Description
We are seeking an experienced Senior Software SDET Test Development Engineer to join our platform SWQA team. As a key member of our team, you will be responsible for the development and execution of NVIDIA HGX/DGX/MGX platform test plans on servers, OS, FW, and CUDA SW stack from design documents. You will install and test various systems, OS, server firmware, and SW stack, drive support for root cause analysis on reliability and validation test failures, build, develop, and debug server and OS level automation front-end and back-end frameworks and tests, review partner and supplier test results, and prescribe additional reliability testing on components, servers, and packaging as needed.
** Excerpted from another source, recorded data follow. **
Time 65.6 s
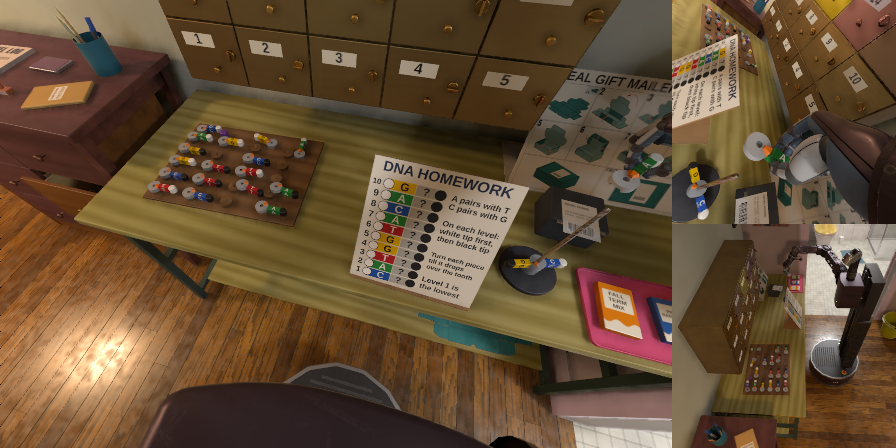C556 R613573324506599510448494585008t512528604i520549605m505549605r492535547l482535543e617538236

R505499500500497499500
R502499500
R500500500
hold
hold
You will work in an agile software development team with high production quality standards, manage bug lifecycles, and collaborate with inter-groups to drive solutions. To succeed in this role, you will need a bachelor's degree in a STEM field, 5+ years of proven experience, or a master's degree, and strong server and Linux troubleshooting and debugging experience in a bare-metal and KVM/VMWare/Hyper-V environment. You will also need good knowledge and hands-on experience in model testing, AI tools/frameworks, NLP, and LLM benchmarking, experience in using AI development tools for test plans creation, test cases development, and test cases automation, and strong experience in FW, BMC/OpenBMC, network protocol, internal/external enterprise storage devices, PCIe buses and devices, IO sub-devices, CPU and memory, ACPI, UEFI spec, Redfish. You will also need proven years of experience in GitHub/GitLab/Gerrit, PXE, SLURM, Stack/Kubernetes/Docker. You will be eligible for equity and benefits. Applications for this job will be accepted until April 14, 2026.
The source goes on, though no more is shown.